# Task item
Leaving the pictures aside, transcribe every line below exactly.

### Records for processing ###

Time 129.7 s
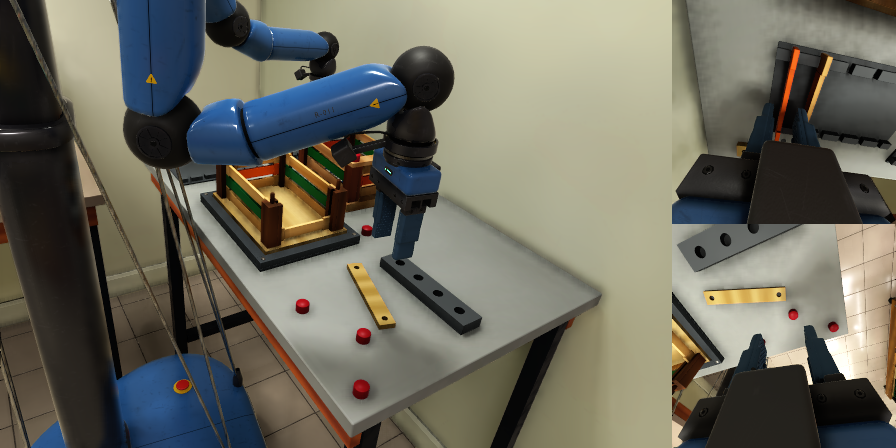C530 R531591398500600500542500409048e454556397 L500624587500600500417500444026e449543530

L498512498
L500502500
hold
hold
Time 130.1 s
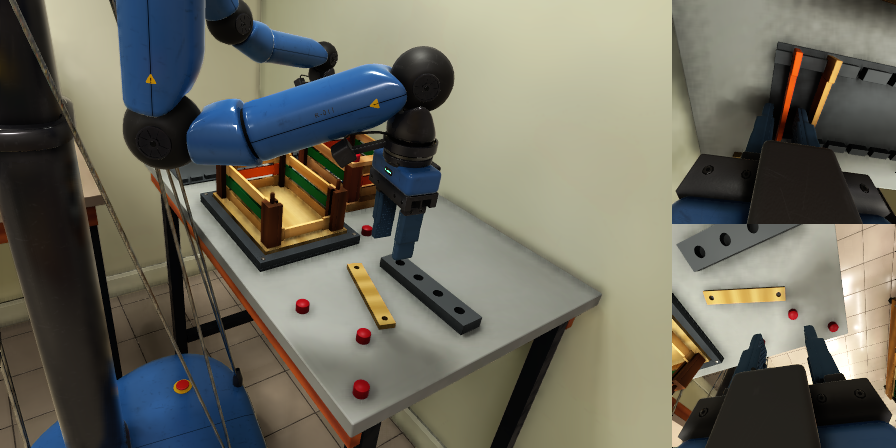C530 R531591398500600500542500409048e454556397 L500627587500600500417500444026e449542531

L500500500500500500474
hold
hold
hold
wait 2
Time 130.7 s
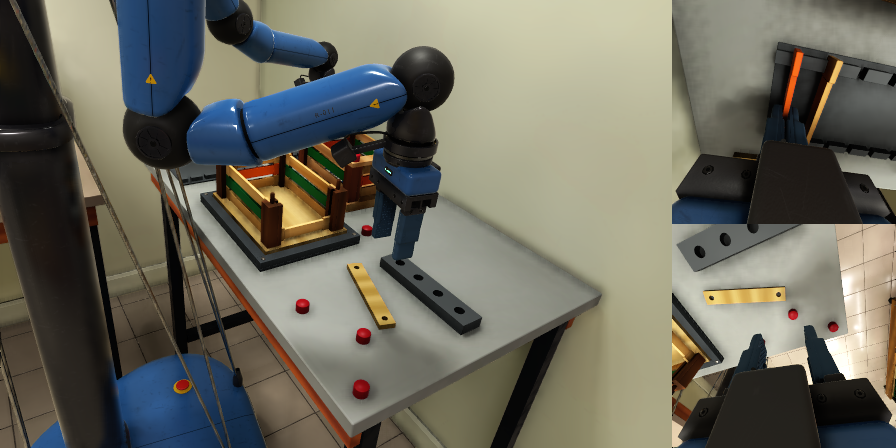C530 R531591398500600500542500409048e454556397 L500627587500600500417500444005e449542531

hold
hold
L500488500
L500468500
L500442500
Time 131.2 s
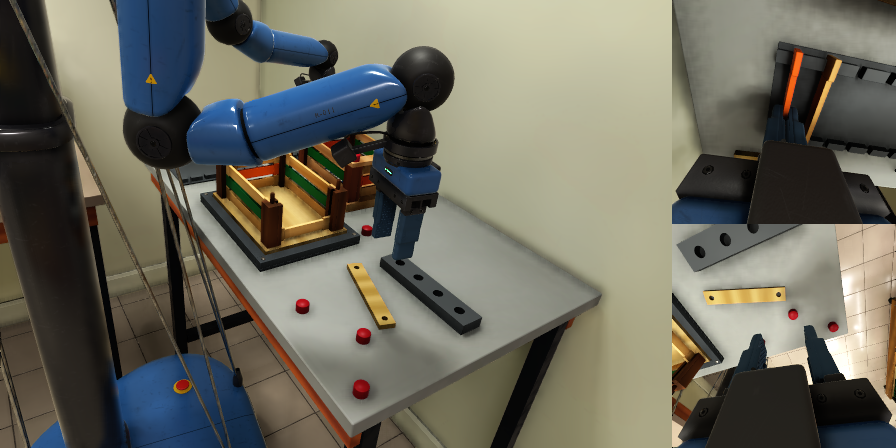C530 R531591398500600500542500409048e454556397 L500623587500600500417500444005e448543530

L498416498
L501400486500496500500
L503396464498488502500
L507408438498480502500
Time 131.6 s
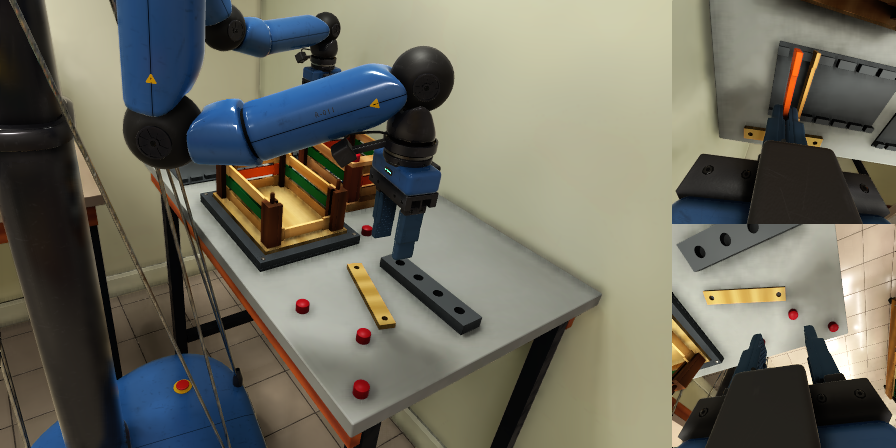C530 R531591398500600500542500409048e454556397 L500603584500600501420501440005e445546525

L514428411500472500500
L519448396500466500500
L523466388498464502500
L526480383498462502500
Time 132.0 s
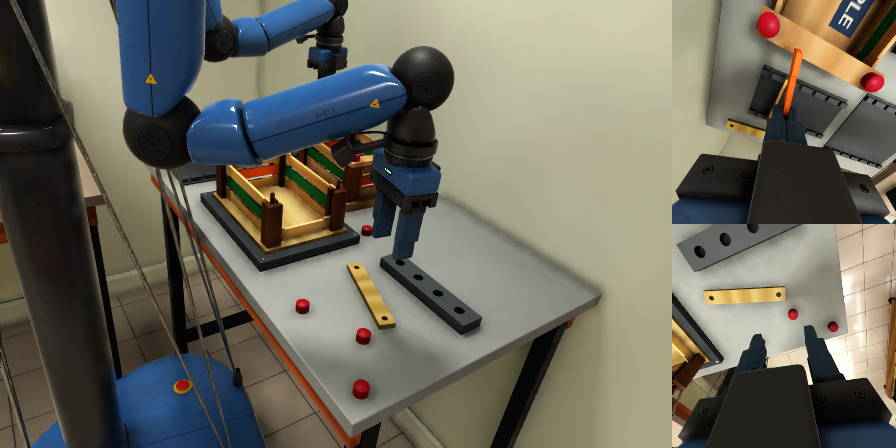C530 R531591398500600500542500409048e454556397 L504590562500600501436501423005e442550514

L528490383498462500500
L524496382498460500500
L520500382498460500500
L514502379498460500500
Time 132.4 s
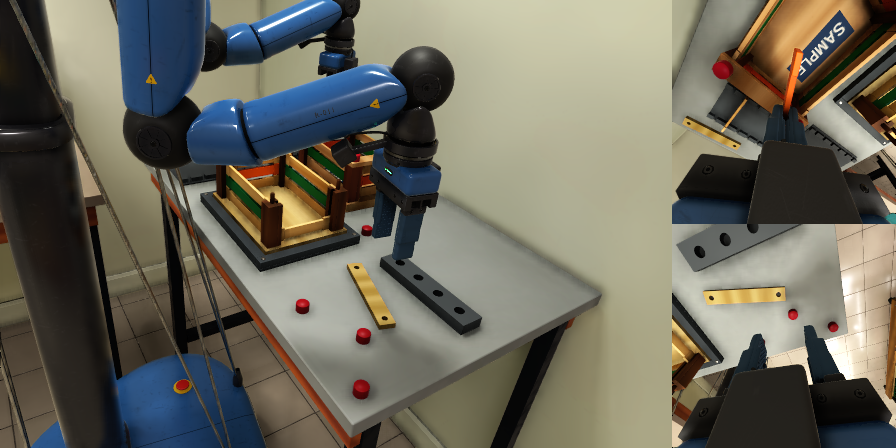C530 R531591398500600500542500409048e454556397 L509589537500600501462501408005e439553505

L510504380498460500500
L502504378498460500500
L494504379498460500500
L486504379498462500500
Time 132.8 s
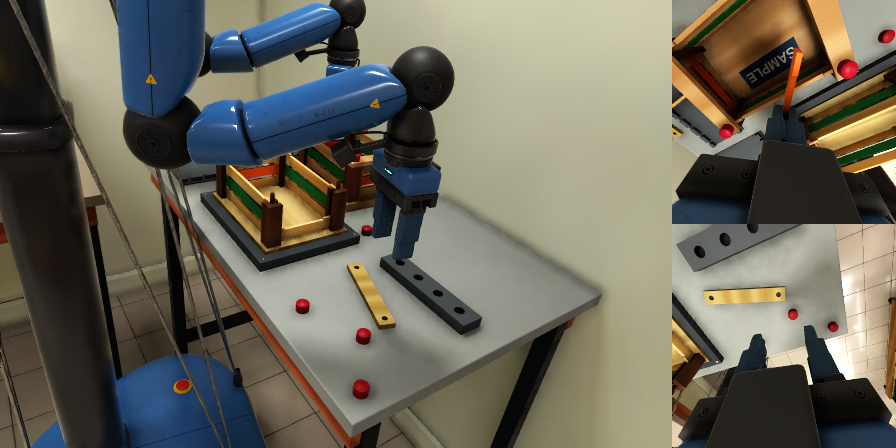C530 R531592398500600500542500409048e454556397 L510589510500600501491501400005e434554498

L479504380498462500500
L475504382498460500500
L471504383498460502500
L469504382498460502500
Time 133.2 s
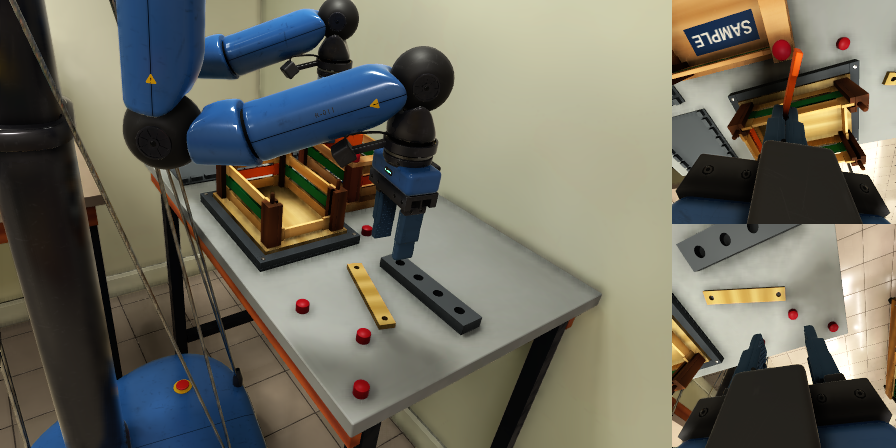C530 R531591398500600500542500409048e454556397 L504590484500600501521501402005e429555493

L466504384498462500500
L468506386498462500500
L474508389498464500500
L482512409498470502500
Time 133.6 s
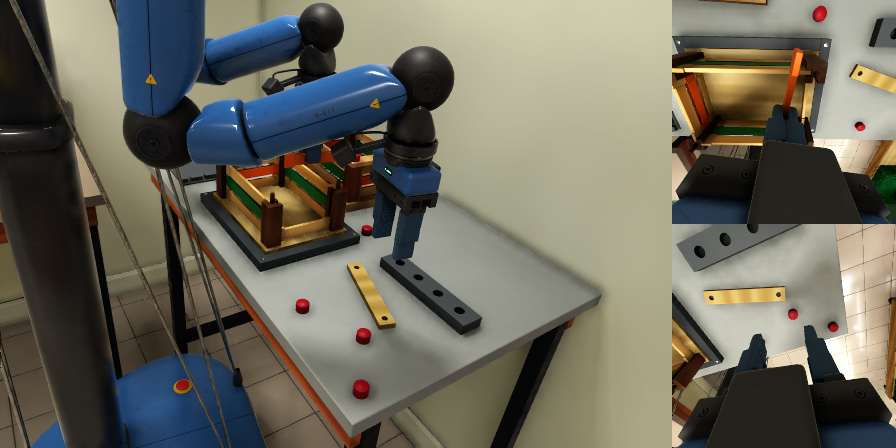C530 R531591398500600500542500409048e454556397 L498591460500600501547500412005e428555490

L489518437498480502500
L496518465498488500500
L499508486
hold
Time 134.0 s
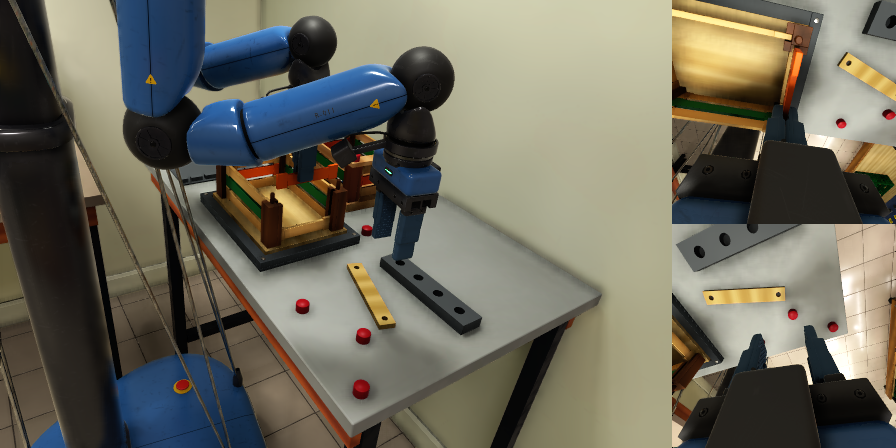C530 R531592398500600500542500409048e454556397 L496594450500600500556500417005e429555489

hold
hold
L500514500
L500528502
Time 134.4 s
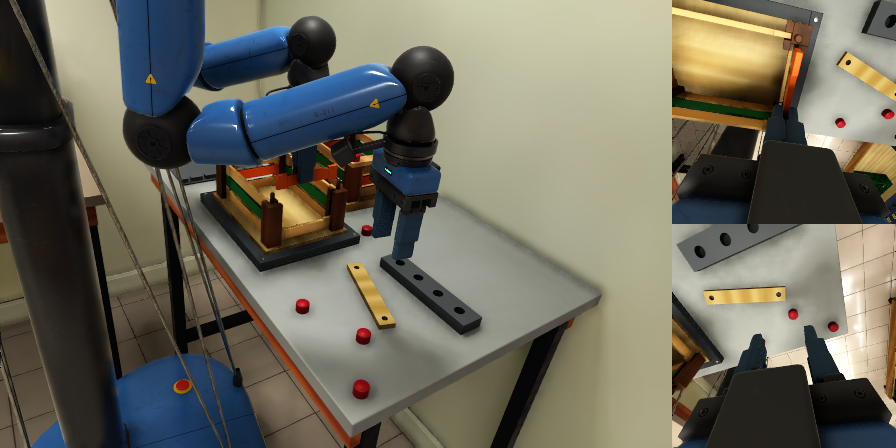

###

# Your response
Time 129.7 s
C530 R531591398500600500542500409048e454556397 L500624587500600500417500444026e449543530

L498512498
L500502500
hold
hold
Time 130.1 s
C530 R531591398500600500542500409048e454556397 L500627587500600500417500444026e449542531

L500500500500500500474
hold
hold
hold
wait 2
Time 130.7 s
C530 R531591398500600500542500409048e454556397 L500627587500600500417500444005e449542531

hold
hold
L500488500
L500468500
L500442500
Time 131.2 s
C530 R531591398500600500542500409048e454556397 L500623587500600500417500444005e448543530

L498416498
L501400486500496500500
L503396464498488502500
L507408438498480502500
Time 131.6 s
C530 R531591398500600500542500409048e454556397 L500603584500600501420501440005e445546525

L514428411500472500500
L519448396500466500500
L523466388498464502500
L526480383498462502500
Time 132.0 s
C530 R531591398500600500542500409048e454556397 L504590562500600501436501423005e442550514

L528490383498462500500
L524496382498460500500
L520500382498460500500
L514502379498460500500
Time 132.4 s
C530 R531591398500600500542500409048e454556397 L509589537500600501462501408005e439553505

L510504380498460500500
L502504378498460500500
L494504379498460500500
L486504379498462500500
Time 132.8 s
C530 R531592398500600500542500409048e454556397 L510589510500600501491501400005e434554498

L479504380498462500500
L475504382498460500500
L471504383498460502500
L469504382498460502500
Time 133.2 s
C530 R531591398500600500542500409048e454556397 L504590484500600501521501402005e429555493

L466504384498462500500
L468506386498462500500
L474508389498464500500
L482512409498470502500
Time 133.6 s
C530 R531591398500600500542500409048e454556397 L498591460500600501547500412005e428555490

L489518437498480502500
L496518465498488500500
L499508486
hold
Time 134.0 s
C530 R531592398500600500542500409048e454556397 L496594450500600500556500417005e429555489

hold
hold
L500514500
L500528502
Time 134.4 s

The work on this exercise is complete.